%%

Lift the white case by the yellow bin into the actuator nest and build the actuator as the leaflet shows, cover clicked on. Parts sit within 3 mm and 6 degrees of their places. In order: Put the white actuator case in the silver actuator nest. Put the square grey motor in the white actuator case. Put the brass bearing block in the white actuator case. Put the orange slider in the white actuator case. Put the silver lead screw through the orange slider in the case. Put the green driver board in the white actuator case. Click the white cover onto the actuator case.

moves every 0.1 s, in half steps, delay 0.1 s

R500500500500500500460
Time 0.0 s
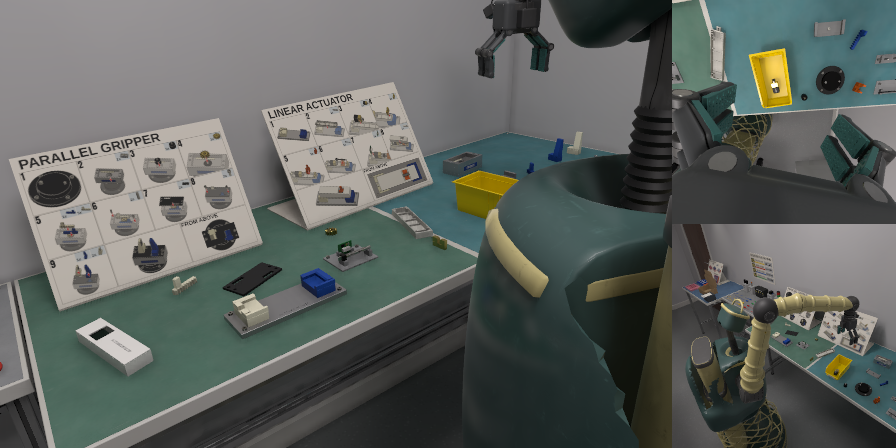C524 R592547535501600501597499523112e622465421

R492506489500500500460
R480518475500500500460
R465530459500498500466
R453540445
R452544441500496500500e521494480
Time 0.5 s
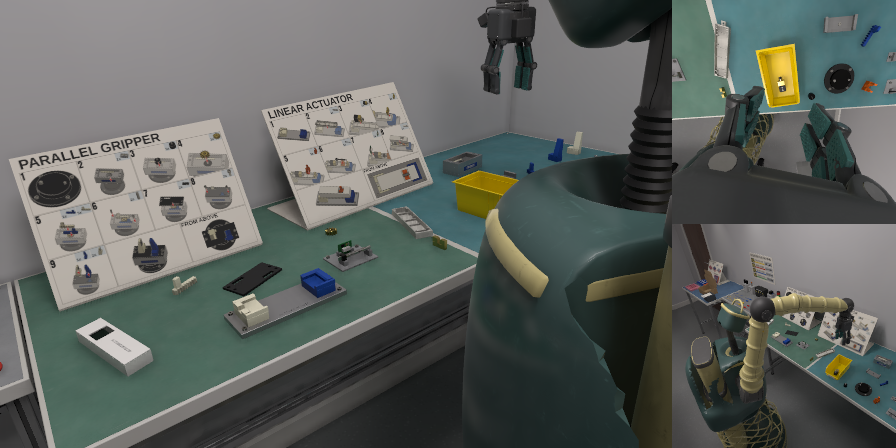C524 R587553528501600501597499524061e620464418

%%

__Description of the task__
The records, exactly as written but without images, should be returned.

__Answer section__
Lift the white case by the yellow bin into the actuator nest and build the actuator as the leaflet shows, cover clicked on. Parts sit within 3 mm and 6 degrees of their places. In order: Put the white actuator case in the silver actuator nest. Put the square grey motor in the white actuator case. Put the brass bearing block in the white actuator case. Put the orange slider in the white actuator case. Put the silver lead screw through the orange slider in the case. Put the green driver board in the white actuator case. Click the white cover onto the actuator case.

moves every 0.1 s, in half steps, delay 0.1 s

R500500500500500500460
Time 0.0 s
C524 R592547535501600501597499523112e622465421

R492506489500500500460
R480518475500500500460
R465530459500498500466
R453540445
R452544441500496500500e521494480
Time 0.5 s
C524 R587553528501600501597499524061e620464418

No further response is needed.